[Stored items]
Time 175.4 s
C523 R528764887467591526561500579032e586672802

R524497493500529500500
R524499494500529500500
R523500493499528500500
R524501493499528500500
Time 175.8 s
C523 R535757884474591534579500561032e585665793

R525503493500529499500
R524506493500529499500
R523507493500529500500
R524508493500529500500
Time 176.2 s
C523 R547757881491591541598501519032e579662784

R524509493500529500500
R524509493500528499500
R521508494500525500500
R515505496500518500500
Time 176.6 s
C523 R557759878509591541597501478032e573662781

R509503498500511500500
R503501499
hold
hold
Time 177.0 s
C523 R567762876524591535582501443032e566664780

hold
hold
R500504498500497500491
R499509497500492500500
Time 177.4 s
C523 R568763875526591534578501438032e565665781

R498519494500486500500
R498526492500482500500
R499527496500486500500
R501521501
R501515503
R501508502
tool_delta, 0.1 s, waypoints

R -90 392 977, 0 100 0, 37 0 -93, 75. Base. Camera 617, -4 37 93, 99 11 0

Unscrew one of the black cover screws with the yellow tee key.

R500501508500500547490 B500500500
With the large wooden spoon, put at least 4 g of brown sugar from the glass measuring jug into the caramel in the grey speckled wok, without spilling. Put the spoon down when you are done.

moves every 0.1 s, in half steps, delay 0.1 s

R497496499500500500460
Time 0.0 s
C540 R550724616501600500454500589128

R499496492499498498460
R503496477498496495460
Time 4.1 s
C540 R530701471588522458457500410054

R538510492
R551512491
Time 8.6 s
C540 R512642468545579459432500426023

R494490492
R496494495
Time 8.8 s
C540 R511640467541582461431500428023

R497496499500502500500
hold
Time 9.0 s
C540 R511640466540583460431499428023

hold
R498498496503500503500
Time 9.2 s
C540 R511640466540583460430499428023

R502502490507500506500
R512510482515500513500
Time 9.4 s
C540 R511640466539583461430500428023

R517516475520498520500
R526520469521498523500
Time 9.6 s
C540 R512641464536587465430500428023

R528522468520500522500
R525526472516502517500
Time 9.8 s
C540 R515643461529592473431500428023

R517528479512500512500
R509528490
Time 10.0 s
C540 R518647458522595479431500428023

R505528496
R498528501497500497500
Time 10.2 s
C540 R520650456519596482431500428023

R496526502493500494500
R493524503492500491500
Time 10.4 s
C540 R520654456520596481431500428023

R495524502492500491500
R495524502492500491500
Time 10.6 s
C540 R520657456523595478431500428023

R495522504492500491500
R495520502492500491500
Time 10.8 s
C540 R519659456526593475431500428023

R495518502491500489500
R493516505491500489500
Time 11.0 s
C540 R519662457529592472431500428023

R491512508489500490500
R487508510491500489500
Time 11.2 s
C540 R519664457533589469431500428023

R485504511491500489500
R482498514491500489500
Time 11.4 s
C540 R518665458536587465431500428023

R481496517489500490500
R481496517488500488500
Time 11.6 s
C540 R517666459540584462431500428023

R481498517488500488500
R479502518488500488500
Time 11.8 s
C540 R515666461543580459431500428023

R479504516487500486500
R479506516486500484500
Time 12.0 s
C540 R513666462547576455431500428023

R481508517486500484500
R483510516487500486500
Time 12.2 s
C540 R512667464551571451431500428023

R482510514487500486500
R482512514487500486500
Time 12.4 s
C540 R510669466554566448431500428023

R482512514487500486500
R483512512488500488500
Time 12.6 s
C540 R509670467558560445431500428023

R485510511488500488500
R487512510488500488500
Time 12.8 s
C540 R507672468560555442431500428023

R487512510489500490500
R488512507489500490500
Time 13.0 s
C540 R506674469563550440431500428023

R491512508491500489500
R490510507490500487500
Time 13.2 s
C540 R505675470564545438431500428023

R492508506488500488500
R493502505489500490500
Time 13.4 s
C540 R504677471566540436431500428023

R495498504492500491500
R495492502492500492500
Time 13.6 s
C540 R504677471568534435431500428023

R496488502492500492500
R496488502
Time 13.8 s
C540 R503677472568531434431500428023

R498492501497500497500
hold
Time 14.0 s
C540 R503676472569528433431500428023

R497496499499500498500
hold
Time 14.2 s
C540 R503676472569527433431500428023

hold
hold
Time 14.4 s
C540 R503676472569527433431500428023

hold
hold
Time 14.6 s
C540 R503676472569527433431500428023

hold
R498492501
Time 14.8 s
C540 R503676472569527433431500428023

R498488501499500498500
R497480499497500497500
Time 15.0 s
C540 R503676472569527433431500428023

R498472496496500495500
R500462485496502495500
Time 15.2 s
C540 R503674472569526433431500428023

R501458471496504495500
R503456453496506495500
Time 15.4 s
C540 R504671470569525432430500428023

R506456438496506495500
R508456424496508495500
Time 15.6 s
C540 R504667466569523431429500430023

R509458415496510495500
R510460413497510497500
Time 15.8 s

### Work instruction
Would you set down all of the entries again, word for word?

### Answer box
Time 175.4 s
C523 R528764887467591526561500579032e586672802

R524497493500529500500
R524499494500529500500
R523500493499528500500
R524501493499528500500
Time 175.8 s
C523 R535757884474591534579500561032e585665793

R525503493500529499500
R524506493500529499500
R523507493500529500500
R524508493500529500500
Time 176.2 s
C523 R547757881491591541598501519032e579662784

R524509493500529500500
R524509493500528499500
R521508494500525500500
R515505496500518500500
Time 176.6 s
C523 R557759878509591541597501478032e573662781

R509503498500511500500
R503501499
hold
hold
Time 177.0 s
C523 R567762876524591535582501443032e566664780

hold
hold
R500504498500497500491
R499509497500492500500
Time 177.4 s
C523 R568763875526591534578501438032e565665781

R498519494500486500500
R498526492500482500500
R499527496500486500500
R501521501
R501515503
R501508502
tool_delta, 0.1 s, waypoints

R -90 392 977, 0 100 0, 37 0 -93, 75. Base. Camera 617, -4 37 93, 99 11 0

Unscrew one of the black cover screws with the yellow tee key.

R500501508500500547490 B500500500
With the large wooden spoon, put at least 4 g of brown sugar from the glass measuring jug into the caramel in the grey speckled wok, without spilling. Put the spoon down when you are done.

moves every 0.1 s, in half steps, delay 0.1 s

R497496499500500500460
Time 0.0 s
C540 R550724616501600500454500589128

R499496492499498498460
R503496477498496495460
Time 4.1 s
C540 R530701471588522458457500410054

R538510492
R551512491
Time 8.6 s
C540 R512642468545579459432500426023

R494490492
R496494495
Time 8.8 s
C540 R511640467541582461431500428023

R497496499500502500500
hold
Time 9.0 s
C540 R511640466540583460431499428023

hold
R498498496503500503500
Time 9.2 s
C540 R511640466540583460430499428023

R502502490507500506500
R512510482515500513500
Time 9.4 s
C540 R511640466539583461430500428023

R517516475520498520500
R526520469521498523500
Time 9.6 s
C540 R512641464536587465430500428023

R528522468520500522500
R525526472516502517500
Time 9.8 s
C540 R515643461529592473431500428023

R517528479512500512500
R509528490
Time 10.0 s
C540 R518647458522595479431500428023

R505528496
R498528501497500497500
Time 10.2 s
C540 R520650456519596482431500428023

R496526502493500494500
R493524503492500491500
Time 10.4 s
C540 R520654456520596481431500428023

R495524502492500491500
R495524502492500491500
Time 10.6 s
C540 R520657456523595478431500428023

R495522504492500491500
R495520502492500491500
Time 10.8 s
C540 R519659456526593475431500428023

R495518502491500489500
R493516505491500489500
Time 11.0 s
C540 R519662457529592472431500428023

R491512508489500490500
R487508510491500489500
Time 11.2 s
C540 R519664457533589469431500428023

R485504511491500489500
R482498514491500489500
Time 11.4 s
C540 R518665458536587465431500428023

R481496517489500490500
R481496517488500488500
Time 11.6 s
C540 R517666459540584462431500428023

R481498517488500488500
R479502518488500488500
Time 11.8 s
C540 R515666461543580459431500428023

R479504516487500486500
R479506516486500484500
Time 12.0 s
C540 R513666462547576455431500428023

R481508517486500484500
R483510516487500486500
Time 12.2 s
C540 R512667464551571451431500428023

R482510514487500486500
R482512514487500486500
Time 12.4 s
C540 R510669466554566448431500428023

R482512514487500486500
R483512512488500488500
Time 12.6 s
C540 R509670467558560445431500428023

R485510511488500488500
R487512510488500488500
Time 12.8 s
C540 R507672468560555442431500428023

R487512510489500490500
R488512507489500490500
Time 13.0 s
C540 R506674469563550440431500428023

R491512508491500489500
R490510507490500487500
Time 13.2 s
C540 R505675470564545438431500428023

R492508506488500488500
R493502505489500490500
Time 13.4 s
C540 R504677471566540436431500428023

R495498504492500491500
R495492502492500492500
Time 13.6 s
C540 R504677471568534435431500428023

R496488502492500492500
R496488502
Time 13.8 s
C540 R503677472568531434431500428023

R498492501497500497500
hold
Time 14.0 s
C540 R503676472569528433431500428023

R497496499499500498500
hold
Time 14.2 s
C540 R503676472569527433431500428023

hold
hold
Time 14.4 s
C540 R503676472569527433431500428023

hold
hold
Time 14.6 s
C540 R503676472569527433431500428023

hold
R498492501
Time 14.8 s
C540 R503676472569527433431500428023

R498488501499500498500
R497480499497500497500
Time 15.0 s
C540 R503676472569527433431500428023

R498472496496500495500
R500462485496502495500
Time 15.2 s
C540 R503674472569526433431500428023

R501458471496504495500
R503456453496506495500
Time 15.4 s
C540 R504671470569525432430500428023

R506456438496506495500
R508456424496508495500
Time 15.6 s
C540 R504667466569523431429500430023

R509458415496510495500
R510460413497510497500
Time 15.8 s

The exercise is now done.